The Chinese text reader for the Taishō was generated using a freely available tool cnreader. The HTML pages generated were uploaded to this web site to be available to web users. The source of the texts is the CBETA web site, which distributes the texts freely under a Creative Commons license. The NTI Reader Project is very thankful to CEBTA for this wonderful contribution to the general public and subsequently makes the content of the NTI Reader freely available under an English version of the same license.
The cnreader tool analyzes all the text files making up volumes 1-55 of the Taishō, does text segmentation to find the words with the stream of characters, and generates HTML files with links for each word to a Chinese-English word definition. A user can mouse over a word to see a brief defintion and can click on the word for the full detail on a separate HTML page.
The collection of texts in this web site are managed as a text corpus.
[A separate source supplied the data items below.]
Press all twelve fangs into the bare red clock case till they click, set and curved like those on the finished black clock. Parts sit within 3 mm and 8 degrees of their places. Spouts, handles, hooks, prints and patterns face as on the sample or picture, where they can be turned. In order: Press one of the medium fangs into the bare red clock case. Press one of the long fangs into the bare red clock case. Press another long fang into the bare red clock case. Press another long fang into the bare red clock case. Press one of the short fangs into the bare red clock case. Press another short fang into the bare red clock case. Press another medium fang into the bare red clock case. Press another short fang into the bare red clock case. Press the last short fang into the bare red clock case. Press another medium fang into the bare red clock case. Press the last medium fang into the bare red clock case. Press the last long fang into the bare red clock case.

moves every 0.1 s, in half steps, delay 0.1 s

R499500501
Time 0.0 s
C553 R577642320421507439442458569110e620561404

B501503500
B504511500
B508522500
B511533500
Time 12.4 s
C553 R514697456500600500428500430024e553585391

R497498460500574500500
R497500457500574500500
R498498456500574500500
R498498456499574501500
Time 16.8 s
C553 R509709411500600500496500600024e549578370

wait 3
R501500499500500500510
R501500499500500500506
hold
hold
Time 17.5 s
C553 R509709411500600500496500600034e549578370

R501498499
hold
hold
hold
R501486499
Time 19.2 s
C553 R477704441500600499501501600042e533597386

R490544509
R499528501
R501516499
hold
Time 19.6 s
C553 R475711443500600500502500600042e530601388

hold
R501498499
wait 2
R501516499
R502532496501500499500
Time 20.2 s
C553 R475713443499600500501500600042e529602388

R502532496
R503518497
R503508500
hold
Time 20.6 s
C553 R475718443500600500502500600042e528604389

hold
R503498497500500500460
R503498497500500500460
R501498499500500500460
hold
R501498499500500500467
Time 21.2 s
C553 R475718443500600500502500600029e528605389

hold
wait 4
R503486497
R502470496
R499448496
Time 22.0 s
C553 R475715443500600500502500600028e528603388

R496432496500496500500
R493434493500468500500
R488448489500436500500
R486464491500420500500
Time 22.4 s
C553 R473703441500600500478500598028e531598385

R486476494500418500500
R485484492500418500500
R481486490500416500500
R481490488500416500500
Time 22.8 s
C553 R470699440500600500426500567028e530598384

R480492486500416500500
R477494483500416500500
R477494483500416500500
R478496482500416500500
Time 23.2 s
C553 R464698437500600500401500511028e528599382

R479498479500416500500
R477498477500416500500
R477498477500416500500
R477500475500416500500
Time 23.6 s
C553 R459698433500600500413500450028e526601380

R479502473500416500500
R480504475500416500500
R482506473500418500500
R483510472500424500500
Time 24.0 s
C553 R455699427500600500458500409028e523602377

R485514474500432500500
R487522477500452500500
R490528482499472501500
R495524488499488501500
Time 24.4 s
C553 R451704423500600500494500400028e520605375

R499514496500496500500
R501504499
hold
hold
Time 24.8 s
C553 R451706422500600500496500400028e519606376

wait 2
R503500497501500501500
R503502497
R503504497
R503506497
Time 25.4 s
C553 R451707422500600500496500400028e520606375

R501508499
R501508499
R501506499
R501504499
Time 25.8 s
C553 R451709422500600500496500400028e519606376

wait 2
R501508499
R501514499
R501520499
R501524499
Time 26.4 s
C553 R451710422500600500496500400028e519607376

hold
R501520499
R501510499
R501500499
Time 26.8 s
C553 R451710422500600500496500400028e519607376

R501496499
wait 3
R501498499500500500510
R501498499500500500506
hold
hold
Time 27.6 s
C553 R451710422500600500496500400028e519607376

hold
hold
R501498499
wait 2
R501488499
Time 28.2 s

A text corpus is a term used in linguistics to mean a representative collection of texts used to study the linguistic characteristics of a language. It is not necessary for users of the site to know anything on corpus analysis to use the site effectively but more details about the corpus building and analysis aspects of the project can be found at Introduction to Corpus Analysis of the Chinese Buddhist Canon. The corpus of Chinese texts from the Taishō used on this site has 59,069,881 words with 33,200 unique words and 73,414,250 characters, according the summary of the Corpus Analysis.
Each corpus entry includes metadata about a primary source document, such as the source and links to plain text versions, English translations, vocabulary analysis, and other information. Each corpus entry has a text file that uses a separate markdown file. This allows metadata to be added without changing the source text of the canon. Markdown is a plain Markdown can allow for people who are not software or web design specialists to easily work with plain text that can be transformed to HTML later. Markdown consists of simple and intuitive patterns, such has headers and bullet lists for making plan text more readable. This makes it easy to add annotations to primary source documents or copies of them.
The collection of primary texts and markdown documents is through a set of tab separated variable files.